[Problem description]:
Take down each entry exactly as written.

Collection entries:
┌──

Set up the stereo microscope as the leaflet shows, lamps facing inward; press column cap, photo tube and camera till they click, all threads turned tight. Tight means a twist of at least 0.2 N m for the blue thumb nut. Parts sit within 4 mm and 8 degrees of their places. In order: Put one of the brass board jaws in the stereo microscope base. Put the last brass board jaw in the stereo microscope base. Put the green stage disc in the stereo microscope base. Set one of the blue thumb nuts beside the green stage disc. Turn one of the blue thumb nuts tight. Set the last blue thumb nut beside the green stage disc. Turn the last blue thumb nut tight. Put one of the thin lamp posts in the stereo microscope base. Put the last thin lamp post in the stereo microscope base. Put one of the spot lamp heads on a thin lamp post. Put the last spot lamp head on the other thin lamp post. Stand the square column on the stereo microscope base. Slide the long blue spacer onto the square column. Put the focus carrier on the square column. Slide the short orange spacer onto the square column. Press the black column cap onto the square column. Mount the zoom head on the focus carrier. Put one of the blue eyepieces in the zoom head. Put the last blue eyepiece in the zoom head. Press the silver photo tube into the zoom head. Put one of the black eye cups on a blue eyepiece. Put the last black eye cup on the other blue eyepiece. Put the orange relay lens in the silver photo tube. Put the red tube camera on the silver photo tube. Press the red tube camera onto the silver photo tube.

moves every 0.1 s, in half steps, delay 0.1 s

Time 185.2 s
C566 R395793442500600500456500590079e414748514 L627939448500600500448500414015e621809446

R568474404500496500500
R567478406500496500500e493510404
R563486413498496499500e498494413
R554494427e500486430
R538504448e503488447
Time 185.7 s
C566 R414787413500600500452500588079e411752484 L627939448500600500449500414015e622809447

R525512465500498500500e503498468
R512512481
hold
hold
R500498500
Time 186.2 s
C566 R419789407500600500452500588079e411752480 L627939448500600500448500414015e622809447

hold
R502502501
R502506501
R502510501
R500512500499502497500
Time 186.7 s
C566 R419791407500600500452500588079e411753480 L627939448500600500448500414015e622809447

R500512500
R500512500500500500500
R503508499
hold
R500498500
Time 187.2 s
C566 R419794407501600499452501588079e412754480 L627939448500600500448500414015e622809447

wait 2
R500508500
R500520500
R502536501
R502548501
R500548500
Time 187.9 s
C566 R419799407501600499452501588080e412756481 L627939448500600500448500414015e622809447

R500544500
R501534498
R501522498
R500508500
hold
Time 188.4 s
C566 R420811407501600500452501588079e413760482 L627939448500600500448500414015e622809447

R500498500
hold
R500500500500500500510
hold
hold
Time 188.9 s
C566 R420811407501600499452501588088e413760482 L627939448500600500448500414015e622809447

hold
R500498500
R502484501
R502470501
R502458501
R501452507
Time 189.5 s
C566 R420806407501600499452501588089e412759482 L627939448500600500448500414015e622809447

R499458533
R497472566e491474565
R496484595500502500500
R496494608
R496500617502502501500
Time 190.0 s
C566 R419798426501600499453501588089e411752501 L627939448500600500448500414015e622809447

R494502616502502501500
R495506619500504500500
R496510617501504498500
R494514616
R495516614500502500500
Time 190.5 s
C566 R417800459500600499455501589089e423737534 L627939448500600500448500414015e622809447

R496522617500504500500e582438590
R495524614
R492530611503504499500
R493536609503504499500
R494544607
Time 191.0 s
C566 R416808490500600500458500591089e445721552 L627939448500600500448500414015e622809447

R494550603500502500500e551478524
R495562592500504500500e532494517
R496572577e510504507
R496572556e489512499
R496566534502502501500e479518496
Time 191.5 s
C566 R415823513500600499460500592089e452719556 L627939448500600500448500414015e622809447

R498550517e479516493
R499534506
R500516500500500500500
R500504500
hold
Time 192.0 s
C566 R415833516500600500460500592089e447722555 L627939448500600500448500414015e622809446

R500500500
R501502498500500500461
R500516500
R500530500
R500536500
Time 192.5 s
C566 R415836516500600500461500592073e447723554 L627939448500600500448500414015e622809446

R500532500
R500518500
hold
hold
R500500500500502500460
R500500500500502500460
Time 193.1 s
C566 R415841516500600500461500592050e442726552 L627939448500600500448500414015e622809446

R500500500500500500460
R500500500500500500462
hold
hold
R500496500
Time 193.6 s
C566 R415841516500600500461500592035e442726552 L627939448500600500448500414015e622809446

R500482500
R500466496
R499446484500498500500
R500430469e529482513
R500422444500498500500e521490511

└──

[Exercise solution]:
Set up the stereo microscope as the leaflet shows, lamps facing inward; press column cap, photo tube and camera till they click, all threads turned tight. Tight means a twist of at least 0.2 N m for the blue thumb nut. Parts sit within 4 mm and 8 degrees of their places. In order: Put one of the brass board jaws in the stereo microscope base. Put the last brass board jaw in the stereo microscope base. Put the green stage disc in the stereo microscope base. Set one of the blue thumb nuts beside the green stage disc. Turn one of the blue thumb nuts tight. Set the last blue thumb nut beside the green stage disc. Turn the last blue thumb nut tight. Put one of the thin lamp posts in the stereo microscope base. Put the last thin lamp post in the stereo microscope base. Put one of the spot lamp heads on a thin lamp post. Put the last spot lamp head on the other thin lamp post. Stand the square column on the stereo microscope base. Slide the long blue spacer onto the square column. Put the focus carrier on the square column. Slide the short orange spacer onto the square column. Press the black column cap onto the square column. Mount the zoom head on the focus carrier. Put one of the blue eyepieces in the zoom head. Put the last blue eyepiece in the zoom head. Press the silver photo tube into the zoom head. Put one of the black eye cups on a blue eyepiece. Put the last black eye cup on the other blue eyepiece. Put the orange relay lens in the silver photo tube. Put the red tube camera on the silver photo tube. Press the red tube camera onto the silver photo tube.

moves every 0.1 s, in half steps, delay 0.1 s

Time 185.2 s
C566 R395793442500600500456500590079e414748514 L627939448500600500448500414015e621809446

R568474404500496500500
R567478406500496500500e493510404
R563486413498496499500e498494413
R554494427e500486430
R538504448e503488447
Time 185.7 s
C566 R414787413500600500452500588079e411752484 L627939448500600500449500414015e622809447

R525512465500498500500e503498468
R512512481
hold
hold
R500498500
Time 186.2 s
C566 R419789407500600500452500588079e411752480 L627939448500600500448500414015e622809447

hold
R502502501
R502506501
R502510501
R500512500499502497500
Time 186.7 s
C566 R419791407500600500452500588079e411753480 L627939448500600500448500414015e622809447

R500512500
R500512500500500500500
R503508499
hold
R500498500
Time 187.2 s
C566 R419794407501600499452501588079e412754480 L627939448500600500448500414015e622809447

wait 2
R500508500
R500520500
R502536501
R502548501
R500548500
Time 187.9 s
C566 R419799407501600499452501588080e412756481 L627939448500600500448500414015e622809447

R500544500
R501534498
R501522498
R500508500
hold
Time 188.4 s
C566 R420811407501600500452501588079e413760482 L627939448500600500448500414015e622809447

R500498500
hold
R500500500500500500510
hold
hold
Time 188.9 s
C566 R420811407501600499452501588088e413760482 L627939448500600500448500414015e622809447

hold
R500498500
R502484501
R502470501
R502458501
R501452507
Time 189.5 s
C566 R420806407501600499452501588089e412759482 L627939448500600500448500414015e622809447

R499458533
R497472566e491474565
R496484595500502500500
R496494608
R496500617502502501500
Time 190.0 s
C566 R419798426501600499453501588089e411752501 L627939448500600500448500414015e622809447

R494502616502502501500
R495506619500504500500
R496510617501504498500
R494514616
R495516614500502500500
Time 190.5 s
C566 R417800459500600499455501589089e423737534 L627939448500600500448500414015e622809447

R496522617500504500500e582438590
R495524614
R492530611503504499500
R493536609503504499500
R494544607
Time 191.0 s
C566 R416808490500600500458500591089e445721552 L627939448500600500448500414015e622809447

R494550603500502500500e551478524
R495562592500504500500e532494517
R496572577e510504507
R496572556e489512499
R496566534502502501500e479518496
Time 191.5 s
C566 R415823513500600499460500592089e452719556 L627939448500600500448500414015e622809447

R498550517e479516493
R499534506
R500516500500500500500
R500504500
hold
Time 192.0 s
C566 R415833516500600500460500592089e447722555 L627939448500600500448500414015e622809446

R500500500
R501502498500500500461
R500516500
R500530500
R500536500
Time 192.5 s
C566 R415836516500600500461500592073e447723554 L627939448500600500448500414015e622809446

R500532500
R500518500
hold
hold
R500500500500502500460
R500500500500502500460
Time 193.1 s
C566 R415841516500600500461500592050e442726552 L627939448500600500448500414015e622809446

R500500500500500500460
R500500500500500500462
hold
hold
R500496500
Time 193.6 s
C566 R415841516500600500461500592035e442726552 L627939448500600500448500414015e622809446

R500482500
R500466496
R499446484500498500500
R500430469e529482513
R500422444500498500500e521490511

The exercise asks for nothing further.